That meant England. "Australia was then still an anglo-celtic, rather philistine society so you had to get out." He wound up at Rada in 1950 and then vanished into the provinces doing smallish parts in weekly rep, which he loathed. "Like the whole of Britain in those days, where you were was where you stayed. Reps were very hierarchical and you stuck to your category. The people who were in it for too long were destroyed as actors. If you were the leading man you had to stuff a huge new part into your head week after week. Lots of actors developed terrible muscular twitches and vocal mannerisms to get by."

His directing break came in 1966 when he went to the Glasgow Citizens Theatre, one of the provincial powerhouses which then fed the entire theatre network. Blakemore is deeply disapproving of the cult of management which has since invaded all such theatres, a process akin to John Birt's dismantling of the BBC.

"When I was at the Citizens all the energy went into what was on stage. The place was run by three secretaries, a front-of-house manager, two artistic directors, that was it. Nobody else. Money was really well spent. Now so much goes on all these different departments... I'm a great believer in subsidised theatre but one really has to watch the proliferating bureaucracy."

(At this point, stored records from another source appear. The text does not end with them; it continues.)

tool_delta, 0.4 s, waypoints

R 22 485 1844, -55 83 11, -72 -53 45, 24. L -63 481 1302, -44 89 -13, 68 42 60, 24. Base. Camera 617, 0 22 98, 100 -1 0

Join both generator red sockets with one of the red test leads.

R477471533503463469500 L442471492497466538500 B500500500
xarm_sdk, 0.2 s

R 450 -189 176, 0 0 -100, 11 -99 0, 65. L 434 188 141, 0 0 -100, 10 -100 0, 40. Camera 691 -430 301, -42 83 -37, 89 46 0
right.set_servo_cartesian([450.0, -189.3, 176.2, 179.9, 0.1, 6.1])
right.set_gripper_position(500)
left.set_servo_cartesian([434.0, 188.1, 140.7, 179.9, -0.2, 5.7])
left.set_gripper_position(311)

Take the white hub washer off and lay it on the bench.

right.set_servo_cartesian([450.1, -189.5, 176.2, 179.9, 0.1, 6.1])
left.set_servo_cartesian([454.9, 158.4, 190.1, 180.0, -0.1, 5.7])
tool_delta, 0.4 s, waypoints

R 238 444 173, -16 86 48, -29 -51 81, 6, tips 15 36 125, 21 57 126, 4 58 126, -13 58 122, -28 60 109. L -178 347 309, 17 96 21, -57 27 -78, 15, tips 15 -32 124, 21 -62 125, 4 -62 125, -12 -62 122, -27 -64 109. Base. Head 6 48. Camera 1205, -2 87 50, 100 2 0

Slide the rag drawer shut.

He also dislikes the idea that the director is separate from the actors. He sees the role as having evolved from Elizabethan companies. "One of those actors who maybe wasn't the best in the group but who had an eye for the work of others and everyone learned to trust him so they'd say, 'Henry, just watch the scene would you'."

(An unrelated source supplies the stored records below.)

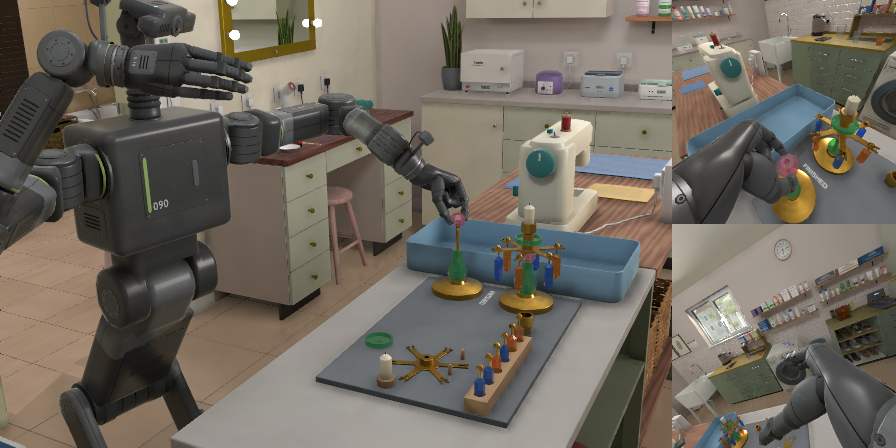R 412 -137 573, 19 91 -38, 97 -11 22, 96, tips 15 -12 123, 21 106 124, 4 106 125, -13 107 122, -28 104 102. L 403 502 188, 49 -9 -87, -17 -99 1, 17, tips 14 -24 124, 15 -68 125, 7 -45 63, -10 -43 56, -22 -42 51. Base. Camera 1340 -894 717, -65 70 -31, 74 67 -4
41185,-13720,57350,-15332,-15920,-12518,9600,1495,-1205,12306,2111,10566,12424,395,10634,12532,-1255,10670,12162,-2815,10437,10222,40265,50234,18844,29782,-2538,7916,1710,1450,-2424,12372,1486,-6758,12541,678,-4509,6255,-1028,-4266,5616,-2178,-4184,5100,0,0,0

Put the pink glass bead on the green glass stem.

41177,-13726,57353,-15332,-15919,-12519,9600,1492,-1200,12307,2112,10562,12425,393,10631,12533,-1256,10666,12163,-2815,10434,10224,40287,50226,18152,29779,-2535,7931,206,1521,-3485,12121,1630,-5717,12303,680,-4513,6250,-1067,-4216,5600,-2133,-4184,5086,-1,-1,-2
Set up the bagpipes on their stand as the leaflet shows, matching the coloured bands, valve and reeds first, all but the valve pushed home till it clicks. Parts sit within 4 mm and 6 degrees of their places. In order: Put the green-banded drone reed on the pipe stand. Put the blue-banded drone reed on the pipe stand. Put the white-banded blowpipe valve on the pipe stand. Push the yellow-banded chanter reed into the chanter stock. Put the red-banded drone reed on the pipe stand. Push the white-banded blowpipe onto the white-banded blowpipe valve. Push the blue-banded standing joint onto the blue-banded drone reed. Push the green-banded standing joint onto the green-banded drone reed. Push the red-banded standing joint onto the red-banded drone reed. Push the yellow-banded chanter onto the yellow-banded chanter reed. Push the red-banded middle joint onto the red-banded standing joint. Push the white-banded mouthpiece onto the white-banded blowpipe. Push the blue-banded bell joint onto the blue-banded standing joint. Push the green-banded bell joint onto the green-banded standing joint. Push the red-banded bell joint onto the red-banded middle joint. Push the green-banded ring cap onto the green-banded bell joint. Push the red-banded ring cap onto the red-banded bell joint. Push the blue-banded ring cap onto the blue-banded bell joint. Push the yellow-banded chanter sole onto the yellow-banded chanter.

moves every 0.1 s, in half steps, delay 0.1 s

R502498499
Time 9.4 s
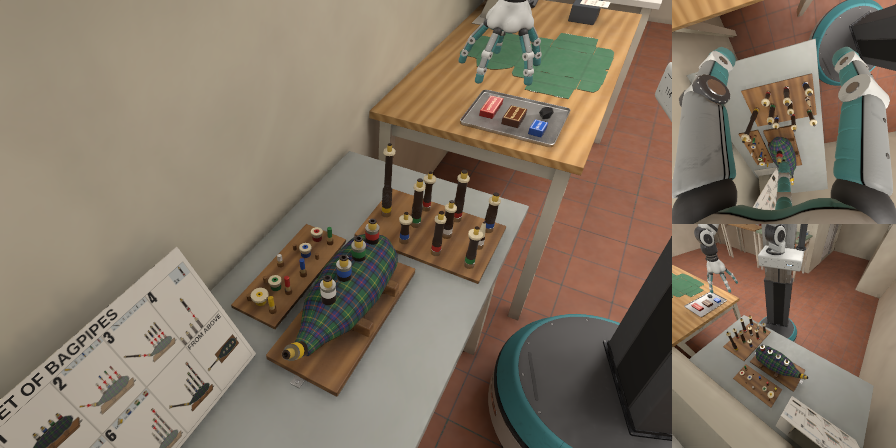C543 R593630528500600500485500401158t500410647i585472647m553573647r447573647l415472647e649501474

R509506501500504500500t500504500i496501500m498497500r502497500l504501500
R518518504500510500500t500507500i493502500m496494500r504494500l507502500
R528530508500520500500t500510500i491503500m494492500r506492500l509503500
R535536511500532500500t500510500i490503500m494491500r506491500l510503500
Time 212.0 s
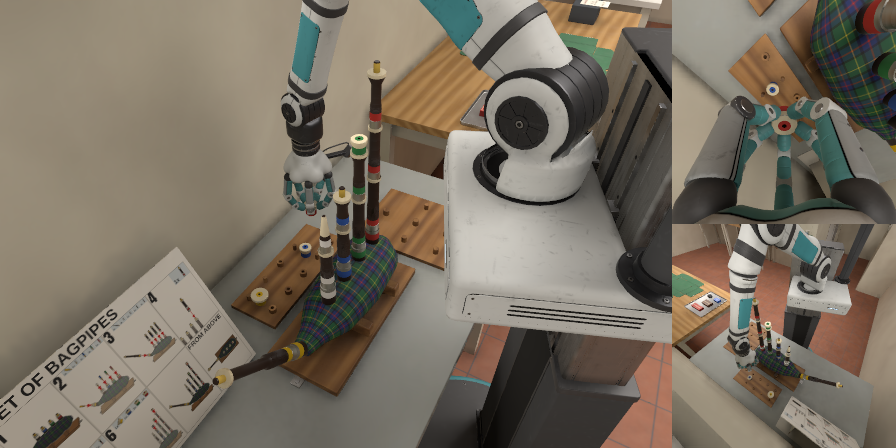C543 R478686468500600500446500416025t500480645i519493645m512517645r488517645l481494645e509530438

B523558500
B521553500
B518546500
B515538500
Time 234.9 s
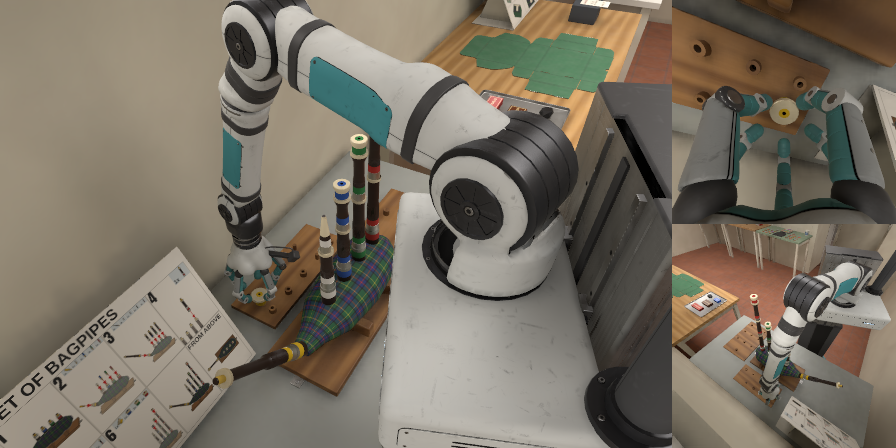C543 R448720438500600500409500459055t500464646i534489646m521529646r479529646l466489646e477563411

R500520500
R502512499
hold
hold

That idea of connected detachment is as good a definition as any. From there, it's about hearing and realising the writer's intentions. "With a play like Mr Peters' Connections, until you start working on it it's very hard to assess what the tone of voice is or how a scene works. That's been our experience. It's a very different play to the one I started rehearsing. Lindsay Anderson used to say, 'rehearsals are where I learn what the play is all about'."